Alan Zhao

Jun 25, 2016

National Parks Historical Attendence

About the Visualization

I've been a huge fan of national parks; one of my goals is to visit all 60+ of them (so far only halfway there). When I saw that Tableau was sponsorsing a visualization competition at the 2016 DoGoodData conference, doing something with National Parks came to mind. The competition rules were broad: pick a social sector data set and tell a story with it. I did a bit of digging on the National Park Service site and saw they have a significant amount of data collected on a statistics subsection.

Unfortunately the data was separated by every park and in some report-style Excel spreadsheets. I used Python to scrape, clean and aggregate the different pages data. Once I built the full dataset, I started exploring the data. I was curious to see how attendance varied by park, how it grew over time, and how cyclical it was. My own experience visiting parks had given me intuition about these trends (ie Grand Canyon is really popular compared to Bryce Canyon, nobody visits Acadia in the Maine winter). These guiding questions each drove what went into each page.

Page One - Attendance by Park

Building the map of NPS sites with their dot size determined by attendance was straightforward, but the visualization looked bland initially. I really wanted to get some kind of image of the parks - after all people love and recognize parks for their imagery, not their data points. I wasn't sure where I could find a data source of iconic photos for each park. I considered grabbing each park's wikipedia page, but found that their image quality varied and in some cases their page didn't have a photo yet. I ended up with a neat solution - use each park's official NPS site. Each site had a high-quality iconic image and I could embed the image directly into Tableau using Tableau's website embed feature. A bit of tinkering with the dimensions and having Tableau load the page at the image's HTML class div and voila, an on demand library of curated images.
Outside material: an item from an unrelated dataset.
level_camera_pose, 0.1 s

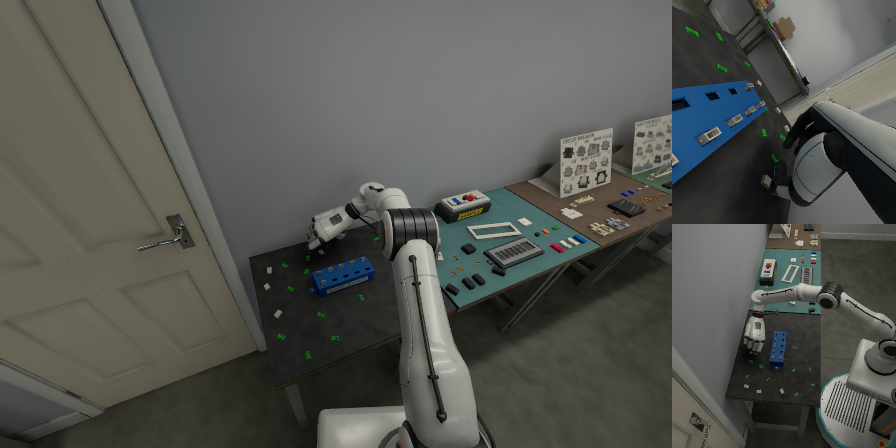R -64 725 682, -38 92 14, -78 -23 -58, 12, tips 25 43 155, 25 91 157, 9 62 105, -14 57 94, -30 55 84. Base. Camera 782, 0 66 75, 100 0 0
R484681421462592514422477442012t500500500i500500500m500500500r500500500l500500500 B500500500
Page Two - Visitation Growth Over 40 Years

Parks have gotten much popular since data started getting collected in 1979; almost doubling. It turned out that the growth is concentrated in a few parks in particular: Zion, Yosemite, and Grand Canyon.

Page Three - Seasonality of Park Attendance

Each park has some sort of seasonality, here you can see what each particular park's looks like. Most follow a trend of high attendance in summer (nice weather plus summer break) but several parks diverge from this. Some are obvious; Death Valley has almost no visitation in the summer. Others I'm not sure about; Great Smoky Mountains peaks again in the fall (maybe people checking out the autumn leaves?)

I was pleased with what came out, but it still could use a bit of polish. Overall, the data collection and visualization building took a few days as a side project. Maybe I'll write an in-depth analysis of the data in a future blog post with a cleaner visualization.